Com sua fama e o reconhecimento público da qualidade de sua obra, as rivalidades cresciam. Mas ele as resolvia a seu modo, com seu temperamento irrefreável. Em 1603 seu futuro biógrafo Baglione (Giovanni Baglione, que está no Masp) abre um processo contra ele, acusando-o de “grosserias e versos obscenos”, mas no fundo invejava a fama de Caravaggio. Baglione era pintor também, mas não chegava aos pés do concorrente. Inventou que Caravaggio e seus amigos tinham posto em circulação versos obscenos. Caravaggio teria respondido ao juiz que não compunha versos nem em língua vulgar, nem em latim, mas “exige que a pintura seja respeitada e não admite que nenhum que não seja valenthuomo se intrometa” no campo da pintura. Também teria dito ao juiz: “Um pintor de valor quer dizer alguém que sabe pintar bem e imitar bem as coisas naturais” e completou: “Os homens de valor são aqueles que entendem de pintura e julgarão bons pintores aqueles que eu julguei bons e maus; mas os que são maus pintores e ignorantes julgarão bons pintores os ignorantes como eles”.

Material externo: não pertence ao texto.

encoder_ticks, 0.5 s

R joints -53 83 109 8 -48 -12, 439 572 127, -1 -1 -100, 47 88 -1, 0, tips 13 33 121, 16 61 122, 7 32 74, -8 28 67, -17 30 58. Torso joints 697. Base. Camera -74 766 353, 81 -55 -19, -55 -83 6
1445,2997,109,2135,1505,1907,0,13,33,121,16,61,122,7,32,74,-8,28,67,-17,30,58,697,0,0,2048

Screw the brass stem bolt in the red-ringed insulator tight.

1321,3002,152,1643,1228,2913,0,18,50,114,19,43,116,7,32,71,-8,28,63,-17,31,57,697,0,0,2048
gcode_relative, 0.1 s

Orazio Gentileschi (que também está na exposição do Masp), que foi testemunha nesse processo e que “também tinha um humor um tanto estranho” declarou sobre o caso Baglione-Caravaggio: “Baglione, andando por Roma, espera que eu lhe tire o barrete e eu espero que ele é que tire o barrete para mim, e também Caravaggio, embora seja amigo, espera que eu o cumprimente”. Ou seja, as rivalidades andavam à flor da pele.

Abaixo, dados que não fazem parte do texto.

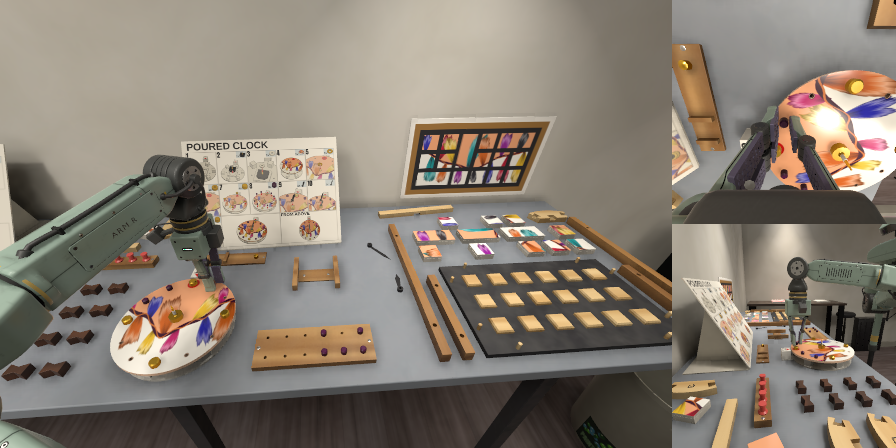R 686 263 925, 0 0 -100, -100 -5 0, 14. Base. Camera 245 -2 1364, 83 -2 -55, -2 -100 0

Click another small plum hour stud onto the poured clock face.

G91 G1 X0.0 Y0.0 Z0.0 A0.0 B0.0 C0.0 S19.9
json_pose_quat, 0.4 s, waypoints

Entre os 20 e os 30 anos de idade, Caravaggio atravessava, “por assim dizer, Roma inteira”. Brincava com seu cão preto, estudava seus quadros, joga pela, frequentava as prostitutas, ia às tabernas onde tinha amigos “de todas as raças e extrações”, se embriagava de vinho e partia para as ruas em gritaria, lançando palavrões para a polícia, se envolvendo em brigas com seus rivais, e jogando pedras na janela da senhoria. Os frequentadores das tabernas também eram os comerciantes de quadros (de Lorenzo Siciliano ao mestre Valentino), estudantes, livreiros, artistas, como o arquiteto Onorio Longhi, amigo íntimo de Caravaggio, assim como Orazio Gentileschi, que mais tarde em Londres deixa a barba pontuda, à la Van Dyck. Nas tabernas também iam os pintores franceses e flamengos que vinham a Roma estudar.

Mas Caravaggio também era visto às vezes dedilhando seu violão “pelas ruelas de Campo Marzio”. Parecia “saber transcrever bem músicas de câmara”. Será por isso que sua tela preferida era o "Tocador de Alaúde?"

Nos últimos dias de Caravaggio em Roma, o cardeal Scipione Borghese, sobrinho do papa, “se apropria de todos os quadros de Caravaggio que encontra pela frente, desde os da época inicial da adolescência até, creio eu, os dos últimos anos meridionais, que surgiram no mercado após a morte do artista”.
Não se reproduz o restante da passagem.